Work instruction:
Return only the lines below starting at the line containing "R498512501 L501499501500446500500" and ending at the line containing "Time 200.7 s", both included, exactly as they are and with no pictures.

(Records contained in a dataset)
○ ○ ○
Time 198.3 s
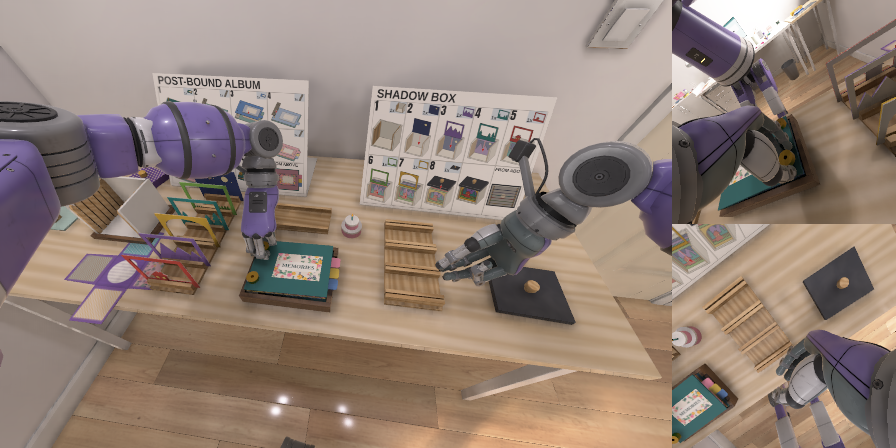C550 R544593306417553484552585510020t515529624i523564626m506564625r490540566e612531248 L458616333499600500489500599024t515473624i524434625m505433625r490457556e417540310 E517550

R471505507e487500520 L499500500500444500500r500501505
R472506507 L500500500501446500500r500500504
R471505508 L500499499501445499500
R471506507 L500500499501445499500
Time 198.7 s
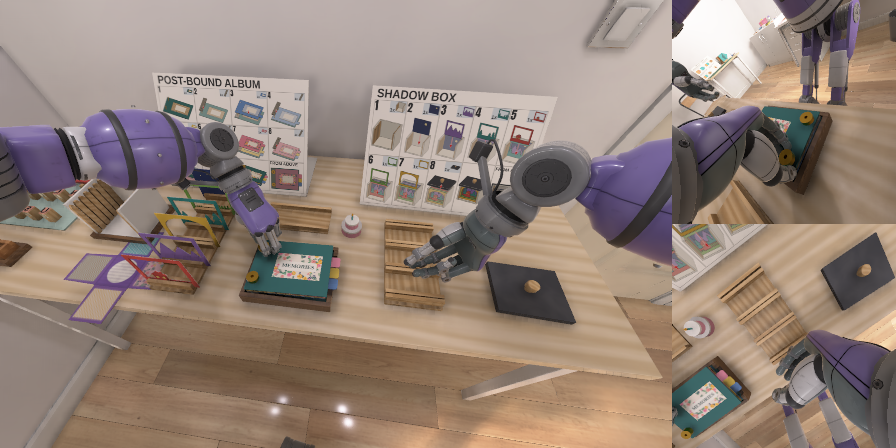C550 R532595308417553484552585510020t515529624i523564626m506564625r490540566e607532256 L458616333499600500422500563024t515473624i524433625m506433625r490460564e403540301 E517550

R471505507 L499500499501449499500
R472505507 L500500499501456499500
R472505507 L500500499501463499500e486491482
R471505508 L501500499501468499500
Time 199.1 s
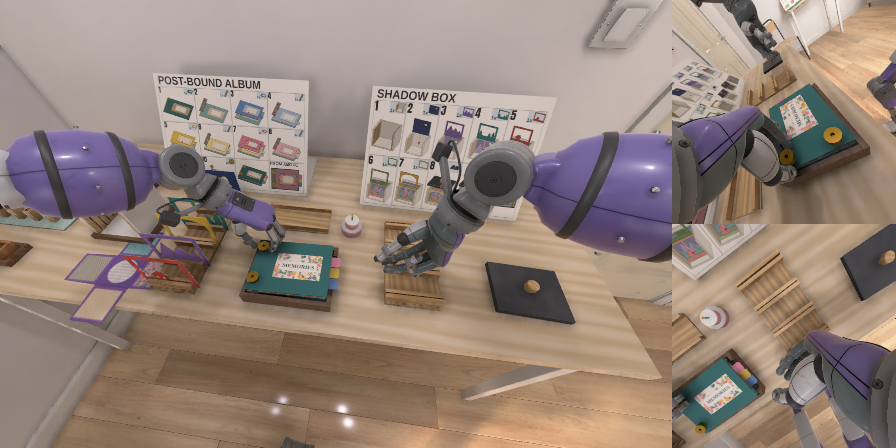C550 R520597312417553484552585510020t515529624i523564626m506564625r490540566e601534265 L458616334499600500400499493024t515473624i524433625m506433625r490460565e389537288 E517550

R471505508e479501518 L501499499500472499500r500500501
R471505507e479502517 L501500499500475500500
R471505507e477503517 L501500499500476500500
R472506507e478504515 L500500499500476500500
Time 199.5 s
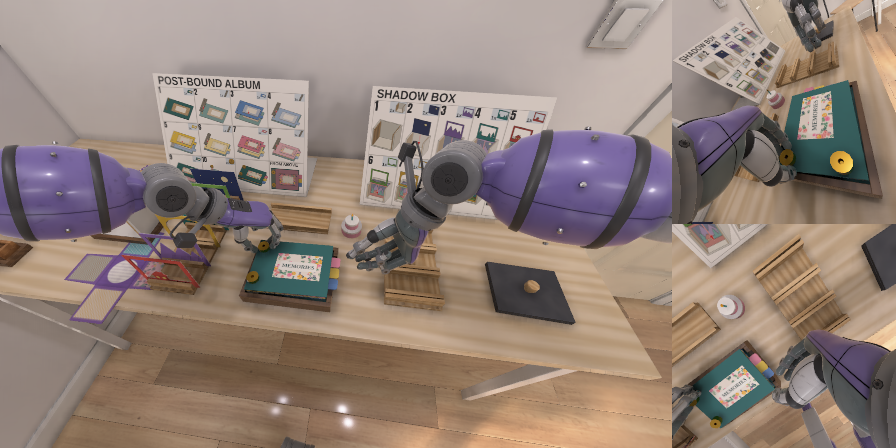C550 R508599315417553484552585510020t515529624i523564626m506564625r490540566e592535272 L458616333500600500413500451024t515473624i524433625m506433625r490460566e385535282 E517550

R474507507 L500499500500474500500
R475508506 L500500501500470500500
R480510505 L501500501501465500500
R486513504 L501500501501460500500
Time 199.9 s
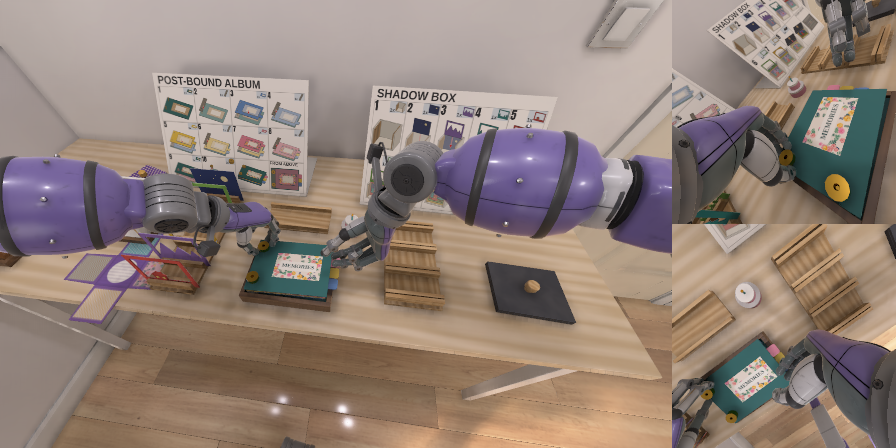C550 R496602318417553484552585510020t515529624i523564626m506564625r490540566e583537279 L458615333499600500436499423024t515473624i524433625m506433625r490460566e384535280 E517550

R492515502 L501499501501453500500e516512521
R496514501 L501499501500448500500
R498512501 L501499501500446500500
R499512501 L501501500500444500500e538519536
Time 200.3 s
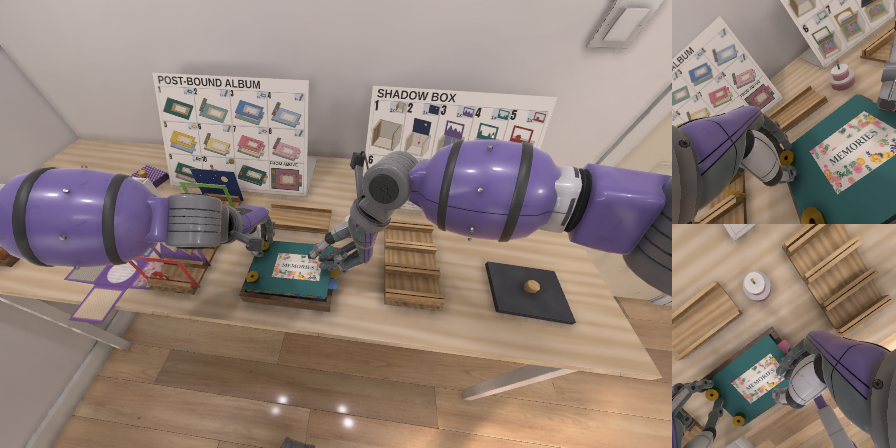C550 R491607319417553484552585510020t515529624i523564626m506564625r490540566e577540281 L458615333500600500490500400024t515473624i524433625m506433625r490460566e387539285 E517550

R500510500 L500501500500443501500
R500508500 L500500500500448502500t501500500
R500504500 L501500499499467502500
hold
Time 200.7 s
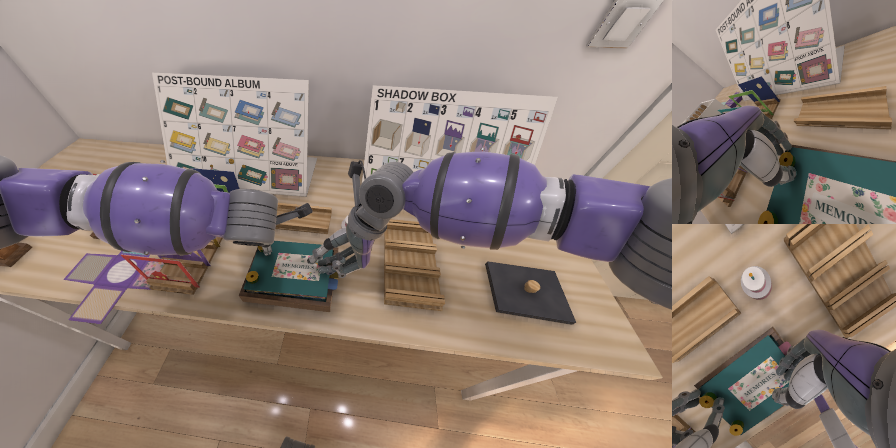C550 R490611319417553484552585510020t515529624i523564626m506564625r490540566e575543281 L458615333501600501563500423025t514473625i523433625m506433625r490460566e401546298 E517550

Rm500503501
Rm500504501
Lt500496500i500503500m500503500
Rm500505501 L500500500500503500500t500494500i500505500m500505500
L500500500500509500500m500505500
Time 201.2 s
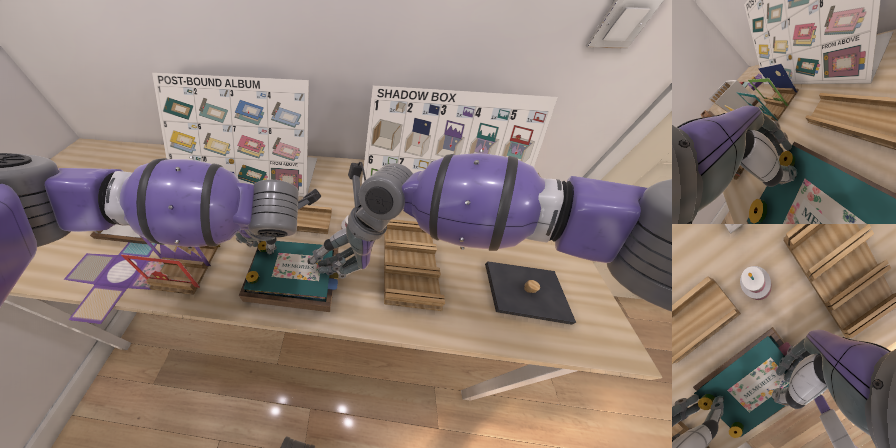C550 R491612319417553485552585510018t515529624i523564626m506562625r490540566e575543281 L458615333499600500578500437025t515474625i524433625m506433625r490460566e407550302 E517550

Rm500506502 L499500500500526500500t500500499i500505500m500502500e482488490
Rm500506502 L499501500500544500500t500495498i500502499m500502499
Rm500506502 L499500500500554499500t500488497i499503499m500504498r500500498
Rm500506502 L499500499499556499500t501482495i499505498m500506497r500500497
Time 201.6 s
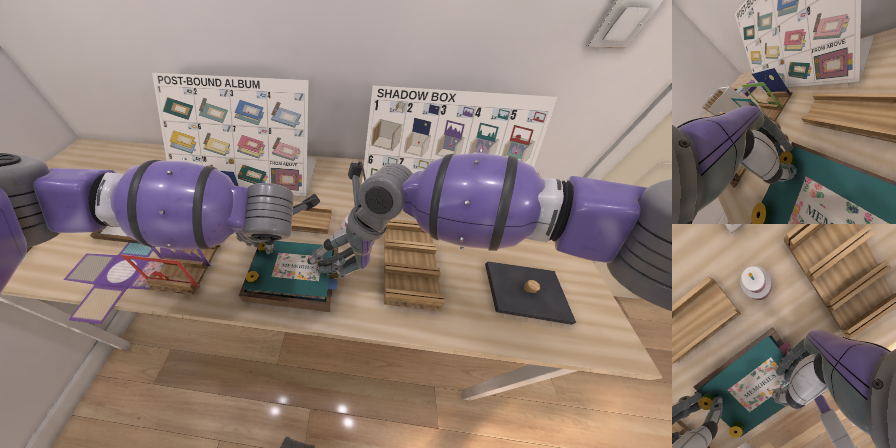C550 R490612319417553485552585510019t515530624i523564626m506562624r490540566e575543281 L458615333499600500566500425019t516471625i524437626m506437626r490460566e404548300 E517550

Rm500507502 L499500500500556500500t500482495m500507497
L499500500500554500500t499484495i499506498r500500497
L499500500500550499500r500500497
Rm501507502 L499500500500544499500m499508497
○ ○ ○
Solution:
R498512501 L501499501500446500500
R499512501 L501501500500444500500e538519536
Time 200.3 s
C550 R491607319417553484552585510020t515529624i523564626m506564625r490540566e577540281 L458615333500600500490500400024t515473624i524433625m506433625r490460566e387539285 E517550

R500510500 L500501500500443501500
R500508500 L500500500500448502500t501500500
R500504500 L501500499499467502500
hold
Time 200.7 s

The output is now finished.